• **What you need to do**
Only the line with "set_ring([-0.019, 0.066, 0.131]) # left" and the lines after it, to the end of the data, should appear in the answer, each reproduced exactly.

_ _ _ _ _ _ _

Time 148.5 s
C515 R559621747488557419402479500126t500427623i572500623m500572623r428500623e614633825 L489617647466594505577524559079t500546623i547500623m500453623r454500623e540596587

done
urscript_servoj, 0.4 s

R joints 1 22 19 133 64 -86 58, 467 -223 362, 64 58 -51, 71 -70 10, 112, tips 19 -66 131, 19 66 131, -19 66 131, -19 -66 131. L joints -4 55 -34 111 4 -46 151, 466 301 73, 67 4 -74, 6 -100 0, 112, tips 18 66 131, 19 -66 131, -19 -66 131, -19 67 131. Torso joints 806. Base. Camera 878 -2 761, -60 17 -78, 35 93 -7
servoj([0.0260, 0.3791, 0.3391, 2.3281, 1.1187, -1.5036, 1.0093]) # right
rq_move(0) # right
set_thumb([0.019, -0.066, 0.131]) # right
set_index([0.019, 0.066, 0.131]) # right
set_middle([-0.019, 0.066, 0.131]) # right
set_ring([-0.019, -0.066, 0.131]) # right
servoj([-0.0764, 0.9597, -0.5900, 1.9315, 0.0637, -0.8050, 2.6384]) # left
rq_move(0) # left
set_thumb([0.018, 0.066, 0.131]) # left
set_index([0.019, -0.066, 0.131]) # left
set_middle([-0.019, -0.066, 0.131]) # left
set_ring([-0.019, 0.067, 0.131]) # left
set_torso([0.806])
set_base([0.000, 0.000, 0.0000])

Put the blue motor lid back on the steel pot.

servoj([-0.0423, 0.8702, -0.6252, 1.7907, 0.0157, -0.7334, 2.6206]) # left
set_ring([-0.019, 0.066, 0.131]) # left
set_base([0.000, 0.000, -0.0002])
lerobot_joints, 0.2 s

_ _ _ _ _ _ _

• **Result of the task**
set_ring([-0.019, 0.066, 0.131]) # left
set_base([0.000, 0.000, -0.0002])
lerobot_joints, 0.2 s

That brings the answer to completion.